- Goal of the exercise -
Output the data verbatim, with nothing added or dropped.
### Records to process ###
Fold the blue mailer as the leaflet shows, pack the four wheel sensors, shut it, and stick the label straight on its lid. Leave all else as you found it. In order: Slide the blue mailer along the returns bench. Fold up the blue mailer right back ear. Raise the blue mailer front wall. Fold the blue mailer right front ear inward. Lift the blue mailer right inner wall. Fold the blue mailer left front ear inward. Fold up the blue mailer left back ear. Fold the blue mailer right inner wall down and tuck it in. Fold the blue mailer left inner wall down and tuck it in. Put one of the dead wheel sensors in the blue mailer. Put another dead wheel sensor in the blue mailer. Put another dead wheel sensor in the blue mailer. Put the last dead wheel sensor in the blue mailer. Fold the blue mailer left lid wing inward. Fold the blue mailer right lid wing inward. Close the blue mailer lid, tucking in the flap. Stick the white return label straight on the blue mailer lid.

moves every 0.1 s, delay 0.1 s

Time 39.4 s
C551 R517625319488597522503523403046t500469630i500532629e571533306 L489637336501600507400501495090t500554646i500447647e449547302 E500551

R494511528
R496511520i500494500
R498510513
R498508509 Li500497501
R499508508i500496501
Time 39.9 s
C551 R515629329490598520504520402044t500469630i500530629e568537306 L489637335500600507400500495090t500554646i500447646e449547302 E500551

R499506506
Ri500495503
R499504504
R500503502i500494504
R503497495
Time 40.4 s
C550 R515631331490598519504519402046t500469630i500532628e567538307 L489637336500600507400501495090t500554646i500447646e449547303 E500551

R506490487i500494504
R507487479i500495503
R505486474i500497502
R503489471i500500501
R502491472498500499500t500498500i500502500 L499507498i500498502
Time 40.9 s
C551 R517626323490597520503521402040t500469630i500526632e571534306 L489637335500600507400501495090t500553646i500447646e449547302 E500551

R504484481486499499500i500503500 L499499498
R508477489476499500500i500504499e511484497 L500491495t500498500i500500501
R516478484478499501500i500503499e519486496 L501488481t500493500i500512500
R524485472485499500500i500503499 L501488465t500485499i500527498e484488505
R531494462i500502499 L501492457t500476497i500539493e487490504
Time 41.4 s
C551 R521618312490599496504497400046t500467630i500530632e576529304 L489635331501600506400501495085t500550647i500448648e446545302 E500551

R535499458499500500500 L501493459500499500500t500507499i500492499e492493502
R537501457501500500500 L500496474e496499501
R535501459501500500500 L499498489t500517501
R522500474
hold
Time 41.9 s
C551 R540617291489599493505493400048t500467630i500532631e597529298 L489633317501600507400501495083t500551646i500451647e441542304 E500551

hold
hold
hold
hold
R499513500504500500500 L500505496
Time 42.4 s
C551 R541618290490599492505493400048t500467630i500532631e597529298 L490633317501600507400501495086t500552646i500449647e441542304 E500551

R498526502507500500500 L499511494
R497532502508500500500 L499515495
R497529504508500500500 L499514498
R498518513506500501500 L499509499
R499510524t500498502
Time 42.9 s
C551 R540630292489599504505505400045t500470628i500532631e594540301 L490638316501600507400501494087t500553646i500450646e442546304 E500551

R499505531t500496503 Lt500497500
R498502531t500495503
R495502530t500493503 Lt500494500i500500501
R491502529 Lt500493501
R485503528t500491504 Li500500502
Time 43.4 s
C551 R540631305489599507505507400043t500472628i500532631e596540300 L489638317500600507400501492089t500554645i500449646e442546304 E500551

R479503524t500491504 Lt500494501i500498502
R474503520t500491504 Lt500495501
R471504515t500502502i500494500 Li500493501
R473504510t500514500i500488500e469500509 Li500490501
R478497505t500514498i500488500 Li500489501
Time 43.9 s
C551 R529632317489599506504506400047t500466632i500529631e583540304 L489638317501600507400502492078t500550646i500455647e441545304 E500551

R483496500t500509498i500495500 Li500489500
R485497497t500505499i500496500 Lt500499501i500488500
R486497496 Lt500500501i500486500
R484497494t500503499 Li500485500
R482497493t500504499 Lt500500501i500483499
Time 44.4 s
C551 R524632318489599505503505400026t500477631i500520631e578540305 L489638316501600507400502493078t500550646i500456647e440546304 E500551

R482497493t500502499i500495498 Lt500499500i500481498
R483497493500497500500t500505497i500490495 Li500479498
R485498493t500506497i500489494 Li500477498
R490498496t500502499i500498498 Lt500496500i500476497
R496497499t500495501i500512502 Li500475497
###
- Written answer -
Fold the blue mailer as the leaflet shows, pack the four wheel sensors, shut it, and stick the label straight on its lid. Leave all else as you found it. In order: Slide the blue mailer along the returns bench. Fold up the blue mailer right back ear. Raise the blue mailer front wall. Fold the blue mailer right front ear inward. Lift the blue mailer right inner wall. Fold the blue mailer left front ear inward. Fold up the blue mailer left back ear. Fold the blue mailer right inner wall down and tuck it in. Fold the blue mailer left inner wall down and tuck it in. Put one of the dead wheel sensors in the blue mailer. Put another dead wheel sensor in the blue mailer. Put another dead wheel sensor in the blue mailer. Put the last dead wheel sensor in the blue mailer. Fold the blue mailer left lid wing inward. Fold the blue mailer right lid wing inward. Close the blue mailer lid, tucking in the flap. Stick the white return label straight on the blue mailer lid.

moves every 0.1 s, delay 0.1 s

Time 39.4 s
C551 R517625319488597522503523403046t500469630i500532629e571533306 L489637336501600507400501495090t500554646i500447647e449547302 E500551

R494511528
R496511520i500494500
R498510513
R498508509 Li500497501
R499508508i500496501
Time 39.9 s
C551 R515629329490598520504520402044t500469630i500530629e568537306 L489637335500600507400500495090t500554646i500447646e449547302 E500551

R499506506
Ri500495503
R499504504
R500503502i500494504
R503497495
Time 40.4 s
C550 R515631331490598519504519402046t500469630i500532628e567538307 L489637336500600507400501495090t500554646i500447646e449547303 E500551

R506490487i500494504
R507487479i500495503
R505486474i500497502
R503489471i500500501
R502491472498500499500t500498500i500502500 L499507498i500498502
Time 40.9 s
C551 R517626323490597520503521402040t500469630i500526632e571534306 L489637335500600507400501495090t500553646i500447646e449547302 E500551

R504484481486499499500i500503500 L499499498
R508477489476499500500i500504499e511484497 L500491495t500498500i500500501
R516478484478499501500i500503499e519486496 L501488481t500493500i500512500
R524485472485499500500i500503499 L501488465t500485499i500527498e484488505
R531494462i500502499 L501492457t500476497i500539493e487490504
Time 41.4 s
C551 R521618312490599496504497400046t500467630i500530632e576529304 L489635331501600506400501495085t500550647i500448648e446545302 E500551

R535499458499500500500 L501493459500499500500t500507499i500492499e492493502
R537501457501500500500 L500496474e496499501
R535501459501500500500 L499498489t500517501
R522500474
hold
Time 41.9 s
C551 R540617291489599493505493400048t500467630i500532631e597529298 L489633317501600507400501495083t500551646i500451647e441542304 E500551

hold
hold
hold
hold
R499513500504500500500 L500505496
Time 42.4 s
C551 R541618290490599492505493400048t500467630i500532631e597529298 L490633317501600507400501495086t500552646i500449647e441542304 E500551

R498526502507500500500 L499511494
R497532502508500500500 L499515495
R497529504508500500500 L499514498
R498518513506500501500 L499509499
R499510524t500498502
Time 42.9 s
C551 R540630292489599504505505400045t500470628i500532631e594540301 L490638316501600507400501494087t500553646i500450646e442546304 E500551

R499505531t500496503 Lt500497500
R498502531t500495503
R495502530t500493503 Lt500494500i500500501
R491502529 Lt500493501
R485503528t500491504 Li500500502
Time 43.4 s
C551 R540631305489599507505507400043t500472628i500532631e596540300 L489638317500600507400501492089t500554645i500449646e442546304 E500551

R479503524t500491504 Lt500494501i500498502
R474503520t500491504 Lt500495501
R471504515t500502502i500494500 Li500493501
R473504510t500514500i500488500e469500509 Li500490501
R478497505t500514498i500488500 Li500489501
Time 43.9 s
C551 R529632317489599506504506400047t500466632i500529631e583540304 L489638317501600507400502492078t500550646i500455647e441545304 E500551

R483496500t500509498i500495500 Li500489500
R485497497t500505499i500496500 Lt500499501i500488500
R486497496 Lt500500501i500486500
R484497494t500503499 Li500485500
R482497493t500504499 Lt500500501i500483499
Time 44.4 s
C551 R524632318489599505503505400026t500477631i500520631e578540305 L489638316501600507400502493078t500550646i500456647e440546304 E500551

R482497493t500502499i500495498 Lt500499500i500481498
R483497493500497500500t500505497i500490495 Li500479498
R485498493t500506497i500489494 Li500477498
R490498496t500502499i500498498 Lt500496500i500476497
R496497499t500495501i500512502 Li500475497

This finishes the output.